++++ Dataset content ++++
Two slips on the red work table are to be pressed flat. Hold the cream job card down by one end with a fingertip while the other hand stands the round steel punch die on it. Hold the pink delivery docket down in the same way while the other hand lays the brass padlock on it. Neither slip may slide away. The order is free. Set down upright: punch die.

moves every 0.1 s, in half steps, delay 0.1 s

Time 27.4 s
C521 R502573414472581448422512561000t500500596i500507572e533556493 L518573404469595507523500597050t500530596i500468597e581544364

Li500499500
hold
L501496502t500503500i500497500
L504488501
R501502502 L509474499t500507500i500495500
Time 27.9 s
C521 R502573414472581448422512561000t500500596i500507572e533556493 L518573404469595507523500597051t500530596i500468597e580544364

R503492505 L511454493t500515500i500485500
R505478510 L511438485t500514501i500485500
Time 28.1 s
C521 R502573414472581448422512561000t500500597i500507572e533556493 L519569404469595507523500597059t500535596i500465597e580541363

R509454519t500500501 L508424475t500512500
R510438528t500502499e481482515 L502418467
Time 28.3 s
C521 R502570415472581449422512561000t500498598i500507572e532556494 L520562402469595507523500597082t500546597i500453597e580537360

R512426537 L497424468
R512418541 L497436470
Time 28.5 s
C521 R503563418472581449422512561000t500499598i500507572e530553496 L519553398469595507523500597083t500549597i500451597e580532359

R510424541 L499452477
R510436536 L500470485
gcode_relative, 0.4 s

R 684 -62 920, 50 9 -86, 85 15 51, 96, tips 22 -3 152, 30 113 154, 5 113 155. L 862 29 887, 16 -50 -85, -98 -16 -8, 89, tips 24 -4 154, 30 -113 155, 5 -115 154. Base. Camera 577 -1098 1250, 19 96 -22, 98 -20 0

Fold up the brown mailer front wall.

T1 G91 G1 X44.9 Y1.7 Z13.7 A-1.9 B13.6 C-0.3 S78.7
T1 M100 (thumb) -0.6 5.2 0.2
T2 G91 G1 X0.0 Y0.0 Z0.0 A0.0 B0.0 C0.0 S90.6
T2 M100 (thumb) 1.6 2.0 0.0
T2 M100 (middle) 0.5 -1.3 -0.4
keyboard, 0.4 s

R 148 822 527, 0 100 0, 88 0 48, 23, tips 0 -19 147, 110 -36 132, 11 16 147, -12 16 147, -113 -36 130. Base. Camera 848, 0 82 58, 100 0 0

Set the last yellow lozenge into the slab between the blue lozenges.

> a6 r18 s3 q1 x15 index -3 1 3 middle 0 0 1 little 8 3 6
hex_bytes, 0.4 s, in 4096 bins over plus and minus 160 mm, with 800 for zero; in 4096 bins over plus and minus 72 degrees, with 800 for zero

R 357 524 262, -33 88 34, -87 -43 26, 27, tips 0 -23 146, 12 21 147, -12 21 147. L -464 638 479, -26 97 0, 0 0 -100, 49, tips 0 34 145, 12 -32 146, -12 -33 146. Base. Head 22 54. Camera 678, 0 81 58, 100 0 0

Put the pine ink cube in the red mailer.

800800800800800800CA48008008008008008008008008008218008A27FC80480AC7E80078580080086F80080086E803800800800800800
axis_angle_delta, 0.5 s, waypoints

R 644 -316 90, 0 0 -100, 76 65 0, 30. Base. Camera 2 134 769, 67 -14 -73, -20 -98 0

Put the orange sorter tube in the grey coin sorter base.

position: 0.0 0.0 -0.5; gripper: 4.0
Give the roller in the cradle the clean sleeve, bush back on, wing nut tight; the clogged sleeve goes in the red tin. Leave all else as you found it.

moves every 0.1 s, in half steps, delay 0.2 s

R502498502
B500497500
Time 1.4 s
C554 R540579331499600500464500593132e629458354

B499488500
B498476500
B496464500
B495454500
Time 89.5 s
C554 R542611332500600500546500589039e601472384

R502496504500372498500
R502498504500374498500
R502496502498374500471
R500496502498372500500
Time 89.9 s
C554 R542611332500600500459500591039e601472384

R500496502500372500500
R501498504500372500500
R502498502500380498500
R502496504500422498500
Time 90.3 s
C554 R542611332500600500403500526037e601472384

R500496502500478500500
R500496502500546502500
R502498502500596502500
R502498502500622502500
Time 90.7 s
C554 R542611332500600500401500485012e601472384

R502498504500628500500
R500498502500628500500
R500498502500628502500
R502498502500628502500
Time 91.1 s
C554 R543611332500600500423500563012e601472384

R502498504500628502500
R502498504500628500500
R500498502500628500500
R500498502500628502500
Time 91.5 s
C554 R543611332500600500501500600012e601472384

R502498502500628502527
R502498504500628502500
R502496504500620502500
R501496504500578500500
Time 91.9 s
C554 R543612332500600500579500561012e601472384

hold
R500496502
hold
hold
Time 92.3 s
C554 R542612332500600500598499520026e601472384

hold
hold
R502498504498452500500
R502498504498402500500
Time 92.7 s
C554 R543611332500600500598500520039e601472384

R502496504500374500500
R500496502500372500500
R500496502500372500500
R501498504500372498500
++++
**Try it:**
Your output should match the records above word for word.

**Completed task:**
Two slips on the red work table are to be pressed flat. Hold the cream job card down by one end with a fingertip while the other hand stands the round steel punch die on it. Hold the pink delivery docket down in the same way while the other hand lays the brass padlock on it. Neither slip may slide away. The order is free. Set down upright: punch die.

moves every 0.1 s, in half steps, delay 0.1 s

Time 27.4 s
C521 R502573414472581448422512561000t500500596i500507572e533556493 L518573404469595507523500597050t500530596i500468597e581544364

Li500499500
hold
L501496502t500503500i500497500
L504488501
R501502502 L509474499t500507500i500495500
Time 27.9 s
C521 R502573414472581448422512561000t500500596i500507572e533556493 L518573404469595507523500597051t500530596i500468597e580544364

R503492505 L511454493t500515500i500485500
R505478510 L511438485t500514501i500485500
Time 28.1 s
C521 R502573414472581448422512561000t500500597i500507572e533556493 L519569404469595507523500597059t500535596i500465597e580541363

R509454519t500500501 L508424475t500512500
R510438528t500502499e481482515 L502418467
Time 28.3 s
C521 R502570415472581449422512561000t500498598i500507572e532556494 L520562402469595507523500597082t500546597i500453597e580537360

R512426537 L497424468
R512418541 L497436470
Time 28.5 s
C521 R503563418472581449422512561000t500499598i500507572e530553496 L519553398469595507523500597083t500549597i500451597e580532359

R510424541 L499452477
R510436536 L500470485
gcode_relative, 0.4 s

R 684 -62 920, 50 9 -86, 85 15 51, 96, tips 22 -3 152, 30 113 154, 5 113 155. L 862 29 887, 16 -50 -85, -98 -16 -8, 89, tips 24 -4 154, 30 -113 155, 5 -115 154. Base. Camera 577 -1098 1250, 19 96 -22, 98 -20 0

Fold up the brown mailer front wall.

T1 G91 G1 X44.9 Y1.7 Z13.7 A-1.9 B13.6 C-0.3 S78.7
T1 M100 (thumb) -0.6 5.2 0.2
T2 G91 G1 X0.0 Y0.0 Z0.0 A0.0 B0.0 C0.0 S90.6
T2 M100 (thumb) 1.6 2.0 0.0
T2 M100 (middle) 0.5 -1.3 -0.4
keyboard, 0.4 s

R 148 822 527, 0 100 0, 88 0 48, 23, tips 0 -19 147, 110 -36 132, 11 16 147, -12 16 147, -113 -36 130. Base. Camera 848, 0 82 58, 100 0 0

Set the last yellow lozenge into the slab between the blue lozenges.

> a6 r18 s3 q1 x15 index -3 1 3 middle 0 0 1 little 8 3 6
hex_bytes, 0.4 s, in 4096 bins over plus and minus 160 mm, with 800 for zero; in 4096 bins over plus and minus 72 degrees, with 800 for zero

R 357 524 262, -33 88 34, -87 -43 26, 27, tips 0 -23 146, 12 21 147, -12 21 147. L -464 638 479, -26 97 0, 0 0 -100, 49, tips 0 34 145, 12 -32 146, -12 -33 146. Base. Head 22 54. Camera 678, 0 81 58, 100 0 0

Put the pine ink cube in the red mailer.

800800800800800800CA48008008008008008008008008008218008A27FC80480AC7E80078580080086F80080086E803800800800800800
axis_angle_delta, 0.5 s, waypoints

R 644 -316 90, 0 0 -100, 76 65 0, 30. Base. Camera 2 134 769, 67 -14 -73, -20 -98 0

Put the orange sorter tube in the grey coin sorter base.

position: 0.0 0.0 -0.5; gripper: 4.0
Give the roller in the cradle the clean sleeve, bush back on, wing nut tight; the clogged sleeve goes in the red tin. Leave all else as you found it.

moves every 0.1 s, in half steps, delay 0.2 s

R502498502
B500497500
Time 1.4 s
C554 R540579331499600500464500593132e629458354

B499488500
B498476500
B496464500
B495454500
Time 89.5 s
C554 R542611332500600500546500589039e601472384

R502496504500372498500
R502498504500374498500
R502496502498374500471
R500496502498372500500
Time 89.9 s
C554 R542611332500600500459500591039e601472384

R500496502500372500500
R501498504500372500500
R502498502500380498500
R502496504500422498500
Time 90.3 s
C554 R542611332500600500403500526037e601472384

R500496502500478500500
R500496502500546502500
R502498502500596502500
R502498502500622502500
Time 90.7 s
C554 R542611332500600500401500485012e601472384

R502498504500628500500
R500498502500628500500
R500498502500628502500
R502498502500628502500
Time 91.1 s
C554 R543611332500600500423500563012e601472384

R502498504500628502500
R502498504500628500500
R500498502500628500500
R500498502500628502500
Time 91.5 s
C554 R543611332500600500501500600012e601472384

R502498502500628502527
R502498504500628502500
R502496504500620502500
R501496504500578500500
Time 91.9 s
C554 R543612332500600500579500561012e601472384

hold
R500496502
hold
hold
Time 92.3 s
C554 R542612332500600500598499520026e601472384

hold
hold
R502498504498452500500
R502498504498402500500
Time 92.7 s
C554 R543611332500600500598500520039e601472384

R502496504500374500500
R500496502500372500500
R500496502500372500500
R501498504500372498500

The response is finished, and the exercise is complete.